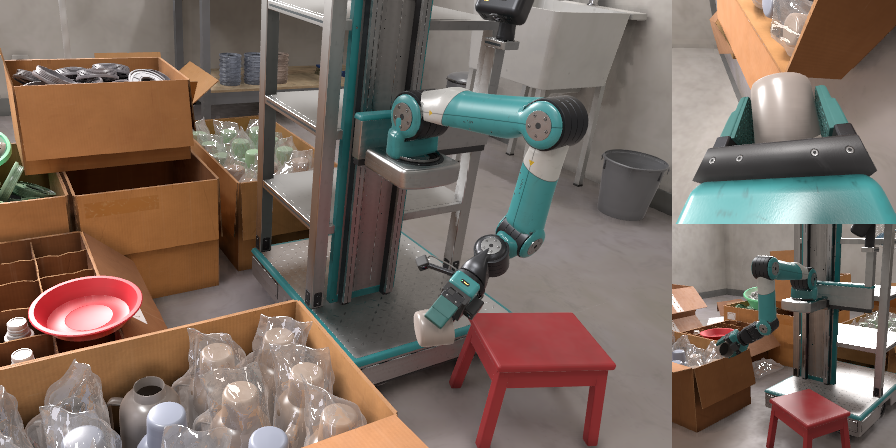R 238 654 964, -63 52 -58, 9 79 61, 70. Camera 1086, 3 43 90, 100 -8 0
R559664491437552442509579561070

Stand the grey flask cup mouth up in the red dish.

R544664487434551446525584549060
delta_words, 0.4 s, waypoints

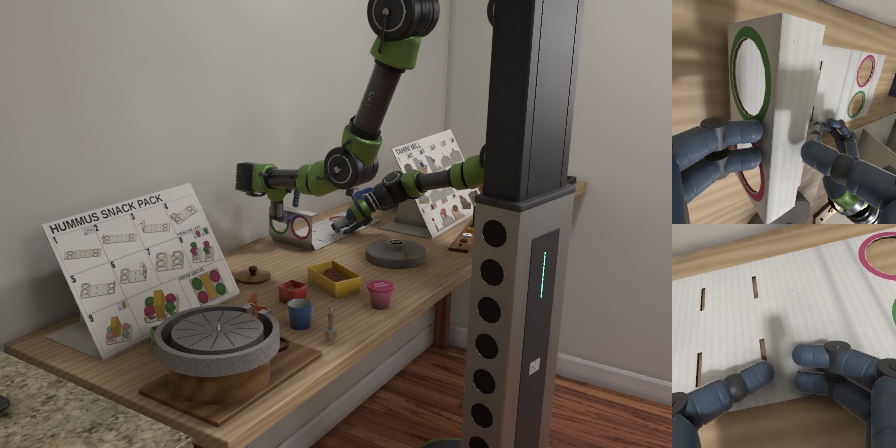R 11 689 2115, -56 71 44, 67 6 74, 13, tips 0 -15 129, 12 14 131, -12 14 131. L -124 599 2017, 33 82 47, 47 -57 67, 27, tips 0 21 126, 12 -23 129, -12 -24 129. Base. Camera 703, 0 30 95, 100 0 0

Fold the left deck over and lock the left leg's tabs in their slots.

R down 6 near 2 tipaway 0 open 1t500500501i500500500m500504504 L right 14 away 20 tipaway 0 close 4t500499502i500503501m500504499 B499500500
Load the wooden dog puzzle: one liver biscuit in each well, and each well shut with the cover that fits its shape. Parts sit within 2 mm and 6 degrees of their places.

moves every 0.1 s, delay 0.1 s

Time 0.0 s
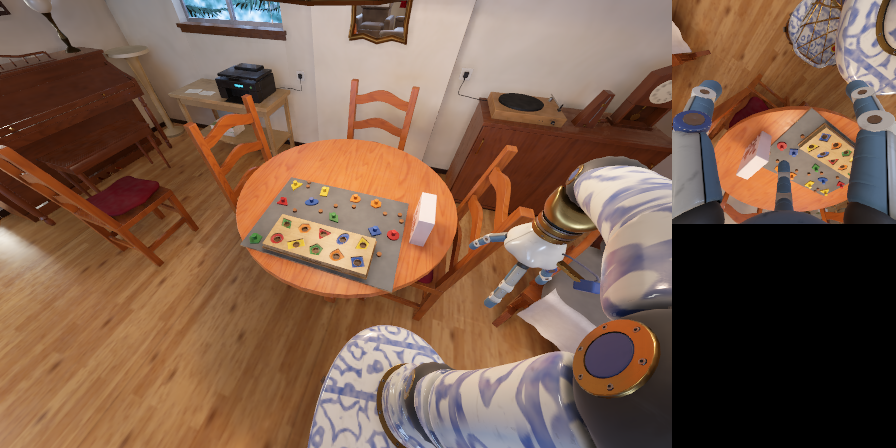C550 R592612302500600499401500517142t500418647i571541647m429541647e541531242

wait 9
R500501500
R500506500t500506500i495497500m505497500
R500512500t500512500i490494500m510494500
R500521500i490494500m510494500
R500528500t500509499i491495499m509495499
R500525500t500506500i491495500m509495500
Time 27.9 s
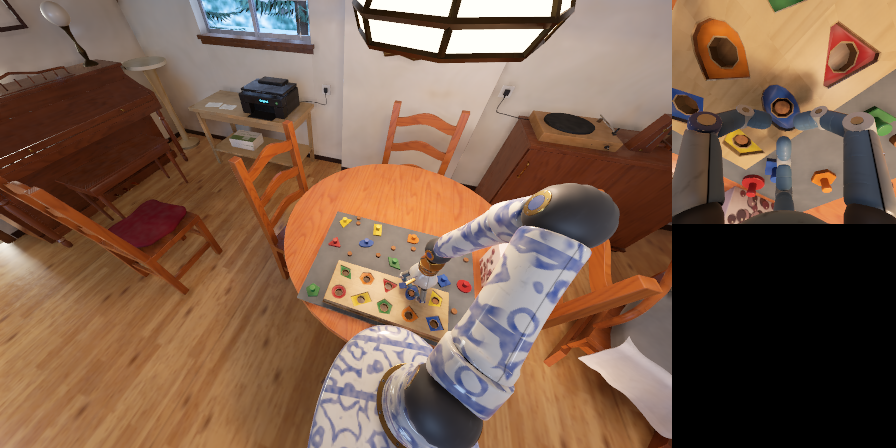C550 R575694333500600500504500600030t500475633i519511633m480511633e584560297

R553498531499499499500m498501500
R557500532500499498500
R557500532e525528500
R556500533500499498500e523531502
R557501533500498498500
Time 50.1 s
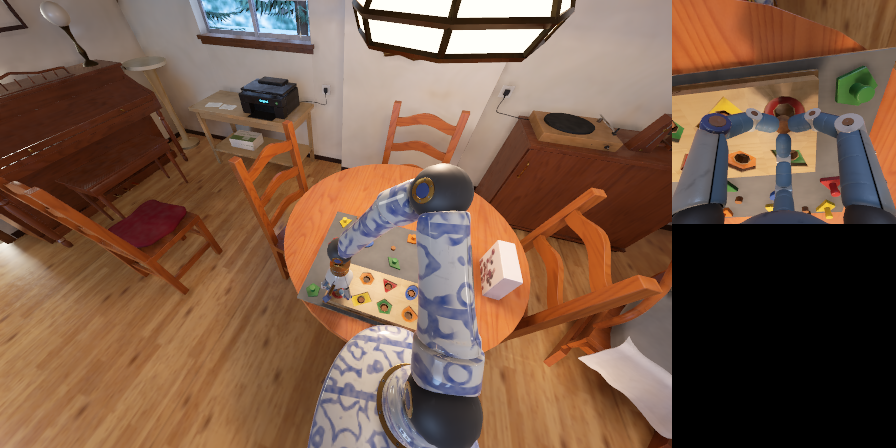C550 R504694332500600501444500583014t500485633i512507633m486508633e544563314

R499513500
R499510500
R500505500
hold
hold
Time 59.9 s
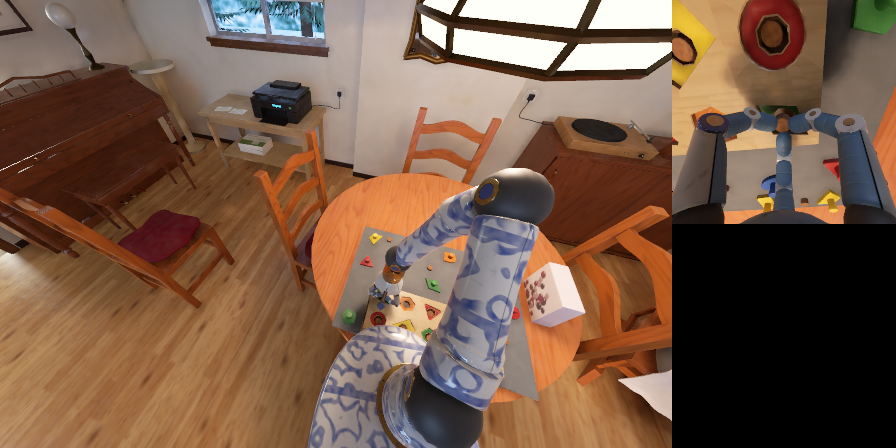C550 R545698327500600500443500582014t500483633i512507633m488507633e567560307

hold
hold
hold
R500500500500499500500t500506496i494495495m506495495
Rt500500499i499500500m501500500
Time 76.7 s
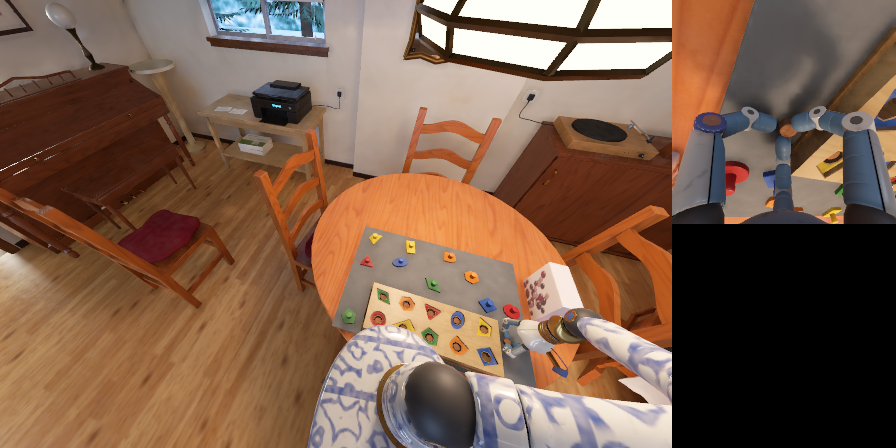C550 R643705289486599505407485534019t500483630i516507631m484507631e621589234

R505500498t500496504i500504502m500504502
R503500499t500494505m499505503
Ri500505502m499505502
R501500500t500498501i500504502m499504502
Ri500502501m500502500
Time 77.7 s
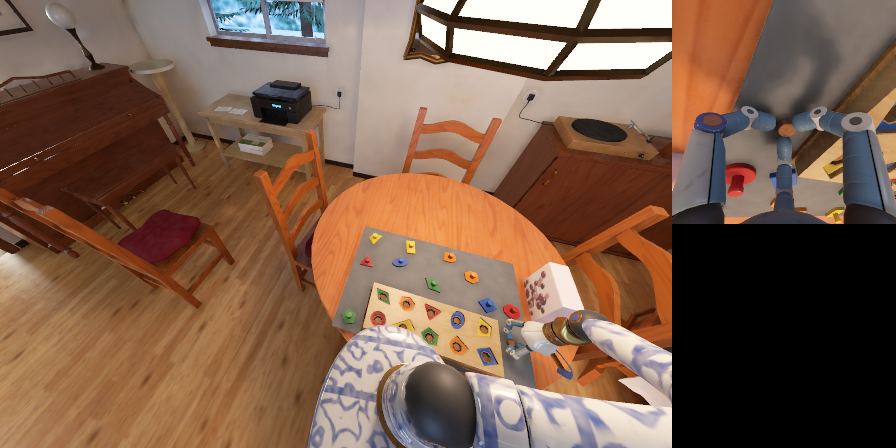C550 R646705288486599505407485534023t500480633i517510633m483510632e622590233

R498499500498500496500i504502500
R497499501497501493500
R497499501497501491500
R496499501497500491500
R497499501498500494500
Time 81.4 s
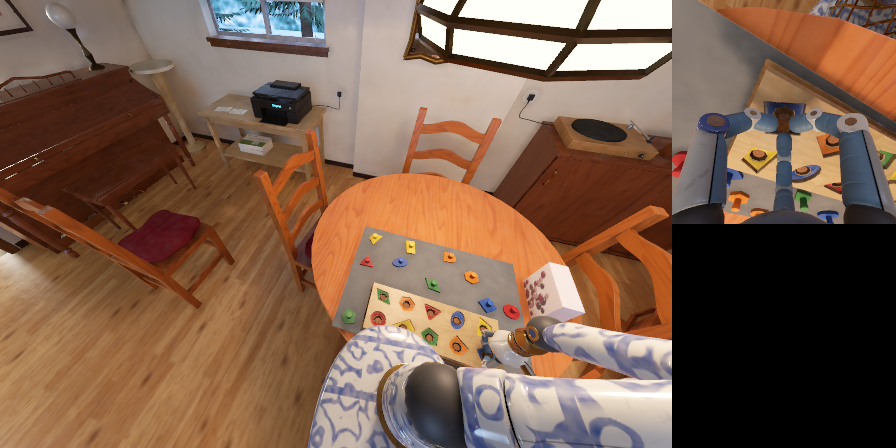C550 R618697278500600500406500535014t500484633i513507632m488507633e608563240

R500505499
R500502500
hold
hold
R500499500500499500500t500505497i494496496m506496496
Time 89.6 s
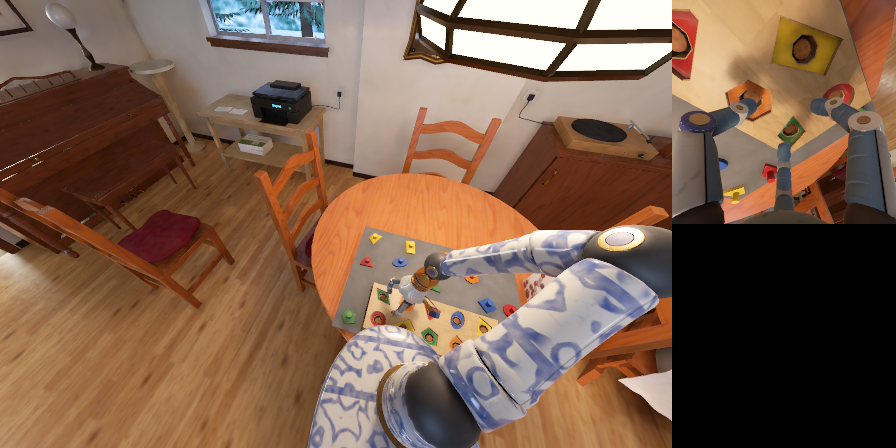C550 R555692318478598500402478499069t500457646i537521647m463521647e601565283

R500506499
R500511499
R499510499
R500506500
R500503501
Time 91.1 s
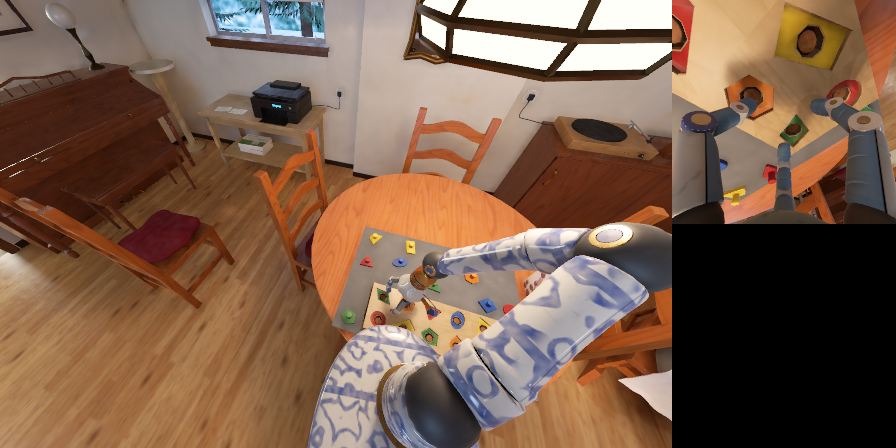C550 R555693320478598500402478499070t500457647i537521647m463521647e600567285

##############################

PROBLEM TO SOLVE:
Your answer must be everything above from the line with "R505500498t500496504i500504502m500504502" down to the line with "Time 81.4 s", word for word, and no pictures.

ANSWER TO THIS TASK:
R505500498t500496504i500504502m500504502
R503500499t500494505m499505503
Ri500505502m499505502
R501500500t500498501i500504502m499504502
Ri500502501m500502500
Time 77.7 s
C550 R646705288486599505407485534023t500480633i517510633m483510632e622590233

R498499500498500496500i504502500
R497499501497501493500
R497499501497501491500
R496499501497500491500
R497499501498500494500
Time 81.4 s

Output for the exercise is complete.